Hutongs are comprised mostly of alleys with no names that often twist and turn with no apparent rhyme or reason. They are fun to get lost in but near impossible to find anything in. The houses lie mostly behind gray brick walls and are unified into neighborhoods by public toilets and entranceways that people share. Heating is often provided by smoky coal fires that occasionally asphyxiate house occupants. Public toilets and showers are sometimes hundreds of meters away from where individuals live.

During the day old men sell vegetables; children study on desks outside their homes; small time cobblers and fruit vendors go about their business; and beauty parlors and massage parlors welcome customers into old collapsing courtyard homes. In the evening many residents gather in the alleys to eat dinner or play. Even in the middle of winter friends gather to chat in the streets and street vendors make their rounds.

Many of the alleys are too narrow for cars and the commercial buildings are too small for anything larger than family-owned shops. Next to small parks or standing alone are exercise stations with bars and pendulums and hoops and things like that, where older people like to gather and hang out and occasionally do a couple of exercises. In the morning residents scamper with their chamber pots to the public toilets. Vendors arrive mid morning with their three-wheeled carts, each crying the product or service the are selling: toilet paper, coal, recycling or knife-sharpening

Migration from Shanghai to the Suburbs

Brook Larmer wrote in National Geographic, “Following the crowd has never been Zhang Xin's way. Born in a Shanghai lilong during the Cultural Revolution, the 42-year-old conceptual artist likes to jolt audiences with images of Chinese intellectuals as birds trapped in a cage — and biting critiques of her own hometown. "We suffer from the psychology of colonialism," she says. "We act proud that we were worthy of being colonized." [Source: Brook Larmer, National Geographic, March 2010]

It took some of her friends by surprise, then, that Zhang joined the stampede into the suburbs. Several million Shanghainese have moved out of the city's core in the past 15 years, catapulted by the destruction of the lilong and the long-suppressed dream of having a space of their own. Zhang's family lives in a three-bedroom apartment amid a cluster of high-rises with manicured lawns and a playground for her seven-year-old daughter, Jiazhen. But the American-style, gated compound lacks the vibrant street life of Zhang's childhood lilong.
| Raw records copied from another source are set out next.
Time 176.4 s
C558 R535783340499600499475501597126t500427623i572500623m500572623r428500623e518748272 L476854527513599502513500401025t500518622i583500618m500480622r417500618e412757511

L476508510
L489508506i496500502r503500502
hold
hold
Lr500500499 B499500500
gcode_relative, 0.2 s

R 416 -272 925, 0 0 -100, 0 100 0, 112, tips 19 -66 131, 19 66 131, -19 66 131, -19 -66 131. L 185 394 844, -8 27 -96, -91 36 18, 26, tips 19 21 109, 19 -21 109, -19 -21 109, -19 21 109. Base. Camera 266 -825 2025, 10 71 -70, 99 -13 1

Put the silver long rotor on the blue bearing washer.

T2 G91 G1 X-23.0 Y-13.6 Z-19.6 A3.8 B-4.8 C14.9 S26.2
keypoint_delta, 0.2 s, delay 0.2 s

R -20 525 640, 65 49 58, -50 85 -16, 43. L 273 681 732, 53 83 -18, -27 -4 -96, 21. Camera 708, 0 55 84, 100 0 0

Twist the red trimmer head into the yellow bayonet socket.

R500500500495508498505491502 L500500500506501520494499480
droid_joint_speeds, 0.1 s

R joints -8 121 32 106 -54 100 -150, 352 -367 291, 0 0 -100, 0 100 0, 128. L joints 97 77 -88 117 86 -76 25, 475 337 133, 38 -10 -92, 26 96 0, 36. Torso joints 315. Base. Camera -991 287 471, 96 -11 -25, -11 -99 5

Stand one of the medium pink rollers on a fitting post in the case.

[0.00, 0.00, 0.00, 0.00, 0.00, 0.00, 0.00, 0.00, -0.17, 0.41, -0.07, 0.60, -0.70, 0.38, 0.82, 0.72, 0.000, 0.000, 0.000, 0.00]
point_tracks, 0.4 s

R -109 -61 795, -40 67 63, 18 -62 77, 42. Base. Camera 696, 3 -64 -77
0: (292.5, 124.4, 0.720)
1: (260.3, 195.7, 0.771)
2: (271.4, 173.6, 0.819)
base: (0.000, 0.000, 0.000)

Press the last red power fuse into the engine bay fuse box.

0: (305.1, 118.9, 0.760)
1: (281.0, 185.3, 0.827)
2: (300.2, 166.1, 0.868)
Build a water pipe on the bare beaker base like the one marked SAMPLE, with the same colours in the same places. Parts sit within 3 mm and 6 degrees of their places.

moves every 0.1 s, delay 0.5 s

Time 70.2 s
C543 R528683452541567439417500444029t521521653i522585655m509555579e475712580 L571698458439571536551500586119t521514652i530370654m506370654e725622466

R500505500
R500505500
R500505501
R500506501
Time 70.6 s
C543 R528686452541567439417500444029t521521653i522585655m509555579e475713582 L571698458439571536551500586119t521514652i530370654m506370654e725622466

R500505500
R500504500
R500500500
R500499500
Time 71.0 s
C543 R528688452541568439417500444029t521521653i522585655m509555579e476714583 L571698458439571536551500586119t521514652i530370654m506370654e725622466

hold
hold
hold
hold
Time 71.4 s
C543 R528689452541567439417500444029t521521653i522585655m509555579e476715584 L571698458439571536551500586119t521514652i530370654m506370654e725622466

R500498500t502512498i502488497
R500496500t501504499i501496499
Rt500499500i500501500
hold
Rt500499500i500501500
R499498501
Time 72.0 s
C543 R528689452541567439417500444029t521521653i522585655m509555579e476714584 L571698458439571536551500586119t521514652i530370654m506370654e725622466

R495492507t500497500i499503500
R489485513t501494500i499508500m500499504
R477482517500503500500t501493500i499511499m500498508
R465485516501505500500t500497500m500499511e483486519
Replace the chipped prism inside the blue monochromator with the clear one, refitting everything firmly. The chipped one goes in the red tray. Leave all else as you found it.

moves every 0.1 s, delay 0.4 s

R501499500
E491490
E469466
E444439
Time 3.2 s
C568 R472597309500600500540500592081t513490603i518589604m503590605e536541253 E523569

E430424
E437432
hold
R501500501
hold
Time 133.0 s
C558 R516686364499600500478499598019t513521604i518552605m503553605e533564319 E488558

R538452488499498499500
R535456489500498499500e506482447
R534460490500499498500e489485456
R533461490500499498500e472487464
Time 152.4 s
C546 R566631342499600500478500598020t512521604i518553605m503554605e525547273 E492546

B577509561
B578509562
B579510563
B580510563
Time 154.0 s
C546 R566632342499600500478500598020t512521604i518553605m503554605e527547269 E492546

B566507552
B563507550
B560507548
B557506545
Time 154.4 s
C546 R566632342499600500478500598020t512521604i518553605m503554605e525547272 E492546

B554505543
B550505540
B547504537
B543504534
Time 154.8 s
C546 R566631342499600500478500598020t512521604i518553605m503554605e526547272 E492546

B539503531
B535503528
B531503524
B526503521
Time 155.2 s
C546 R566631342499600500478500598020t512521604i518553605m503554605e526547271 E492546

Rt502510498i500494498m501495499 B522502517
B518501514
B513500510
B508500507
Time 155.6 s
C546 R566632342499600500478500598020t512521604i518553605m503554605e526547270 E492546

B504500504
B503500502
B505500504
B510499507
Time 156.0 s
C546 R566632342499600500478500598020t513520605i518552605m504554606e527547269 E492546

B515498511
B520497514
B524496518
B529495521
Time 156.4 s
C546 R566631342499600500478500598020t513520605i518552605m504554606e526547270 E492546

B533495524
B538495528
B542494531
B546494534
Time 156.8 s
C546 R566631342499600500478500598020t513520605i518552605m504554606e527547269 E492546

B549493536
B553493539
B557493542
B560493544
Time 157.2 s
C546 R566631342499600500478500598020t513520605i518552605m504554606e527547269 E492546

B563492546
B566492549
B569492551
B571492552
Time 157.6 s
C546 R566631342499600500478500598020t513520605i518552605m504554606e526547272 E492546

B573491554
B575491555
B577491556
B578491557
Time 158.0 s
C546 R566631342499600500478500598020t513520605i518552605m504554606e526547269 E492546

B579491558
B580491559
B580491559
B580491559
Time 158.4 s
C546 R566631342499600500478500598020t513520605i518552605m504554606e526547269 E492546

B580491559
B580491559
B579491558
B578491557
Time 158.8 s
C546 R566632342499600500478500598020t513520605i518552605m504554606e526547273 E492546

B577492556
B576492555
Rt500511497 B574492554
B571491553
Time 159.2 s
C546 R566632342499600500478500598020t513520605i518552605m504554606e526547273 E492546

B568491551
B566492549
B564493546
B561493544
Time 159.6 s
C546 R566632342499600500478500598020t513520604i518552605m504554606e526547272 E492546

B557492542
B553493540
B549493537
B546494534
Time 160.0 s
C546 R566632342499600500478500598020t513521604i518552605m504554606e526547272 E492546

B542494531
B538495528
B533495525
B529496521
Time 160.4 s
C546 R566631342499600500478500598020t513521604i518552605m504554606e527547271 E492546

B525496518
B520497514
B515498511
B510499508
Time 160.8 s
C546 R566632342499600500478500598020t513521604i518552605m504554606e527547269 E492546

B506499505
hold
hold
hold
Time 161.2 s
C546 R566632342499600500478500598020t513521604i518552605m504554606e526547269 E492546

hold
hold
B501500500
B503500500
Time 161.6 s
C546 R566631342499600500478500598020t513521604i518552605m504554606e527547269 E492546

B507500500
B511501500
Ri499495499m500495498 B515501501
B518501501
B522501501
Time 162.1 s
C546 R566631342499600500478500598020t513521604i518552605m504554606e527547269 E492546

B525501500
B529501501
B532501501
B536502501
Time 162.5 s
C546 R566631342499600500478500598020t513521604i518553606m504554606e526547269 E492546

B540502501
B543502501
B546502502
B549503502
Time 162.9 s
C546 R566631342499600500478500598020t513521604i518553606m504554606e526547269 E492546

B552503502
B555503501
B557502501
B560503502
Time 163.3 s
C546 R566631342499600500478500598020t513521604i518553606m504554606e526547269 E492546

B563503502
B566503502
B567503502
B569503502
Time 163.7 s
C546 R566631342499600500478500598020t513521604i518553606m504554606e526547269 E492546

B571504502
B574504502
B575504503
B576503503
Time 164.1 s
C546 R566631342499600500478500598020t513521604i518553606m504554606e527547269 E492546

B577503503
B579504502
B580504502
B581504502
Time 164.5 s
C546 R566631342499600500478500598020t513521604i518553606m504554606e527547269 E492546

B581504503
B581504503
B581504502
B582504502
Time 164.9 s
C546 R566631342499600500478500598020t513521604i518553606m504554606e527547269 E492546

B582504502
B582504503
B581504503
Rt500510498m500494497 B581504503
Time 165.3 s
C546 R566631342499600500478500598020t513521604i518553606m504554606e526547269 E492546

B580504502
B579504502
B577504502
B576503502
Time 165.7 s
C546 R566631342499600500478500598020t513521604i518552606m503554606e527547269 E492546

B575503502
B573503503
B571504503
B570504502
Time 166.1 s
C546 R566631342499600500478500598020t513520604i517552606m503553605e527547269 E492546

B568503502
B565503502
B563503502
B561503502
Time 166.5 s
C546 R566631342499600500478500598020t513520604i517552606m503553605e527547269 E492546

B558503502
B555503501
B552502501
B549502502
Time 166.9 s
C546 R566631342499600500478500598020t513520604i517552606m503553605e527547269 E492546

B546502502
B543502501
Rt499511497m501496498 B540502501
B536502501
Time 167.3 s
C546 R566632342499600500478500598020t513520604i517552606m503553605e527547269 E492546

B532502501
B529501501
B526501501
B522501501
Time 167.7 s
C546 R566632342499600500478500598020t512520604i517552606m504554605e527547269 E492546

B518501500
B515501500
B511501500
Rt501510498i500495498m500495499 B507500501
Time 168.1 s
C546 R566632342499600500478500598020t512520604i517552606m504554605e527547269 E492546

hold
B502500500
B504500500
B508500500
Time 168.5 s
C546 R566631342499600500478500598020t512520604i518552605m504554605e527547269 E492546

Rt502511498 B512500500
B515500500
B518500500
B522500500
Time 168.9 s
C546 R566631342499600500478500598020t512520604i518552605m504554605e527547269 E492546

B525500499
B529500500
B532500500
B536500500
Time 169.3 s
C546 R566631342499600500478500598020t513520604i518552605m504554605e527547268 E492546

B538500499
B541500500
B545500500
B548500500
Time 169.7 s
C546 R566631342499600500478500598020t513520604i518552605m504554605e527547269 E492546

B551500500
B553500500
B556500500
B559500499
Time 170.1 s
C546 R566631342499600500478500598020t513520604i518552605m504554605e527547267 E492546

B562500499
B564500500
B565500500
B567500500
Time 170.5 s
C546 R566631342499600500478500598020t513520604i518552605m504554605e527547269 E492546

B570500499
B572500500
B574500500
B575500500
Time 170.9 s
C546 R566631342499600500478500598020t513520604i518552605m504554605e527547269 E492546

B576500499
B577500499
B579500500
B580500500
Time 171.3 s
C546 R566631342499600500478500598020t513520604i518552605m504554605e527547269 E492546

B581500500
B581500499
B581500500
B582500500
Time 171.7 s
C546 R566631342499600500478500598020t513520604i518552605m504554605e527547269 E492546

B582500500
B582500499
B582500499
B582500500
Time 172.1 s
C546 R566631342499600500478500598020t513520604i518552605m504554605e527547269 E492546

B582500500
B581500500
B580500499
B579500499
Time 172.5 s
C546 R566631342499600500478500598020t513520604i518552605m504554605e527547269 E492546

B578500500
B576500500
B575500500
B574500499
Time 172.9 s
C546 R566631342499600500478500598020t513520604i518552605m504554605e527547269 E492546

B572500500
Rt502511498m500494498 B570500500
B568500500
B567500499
New construction and suburban migration have eased Shanghai's congestion, more than tripling the living space per capita in 30 years. Yet the transition is tearing the fabric of Shanghainese culture. Neighbors in suburbia rarely know each other well, despite community-building efforts such as sports leagues and children's playgroups. At this stage the strongest bond among new suburbanites may be their status as property owners — a link that brought residents together last year to fight the proposed extension of a high-speed railway.

For Zhang, the allure of the suburbs soon waned. This year the artist and her family will move back downtown. The ostensible reason is to enroll Jiazhen in a top school, but Zhang also wants to give her daughter a deeper sense of identity. "All of my best memories come from the sounds I heard as a six-year-old waking up in the lilong," she says. "The chattering on the street, the vendors selling shrimp — real life."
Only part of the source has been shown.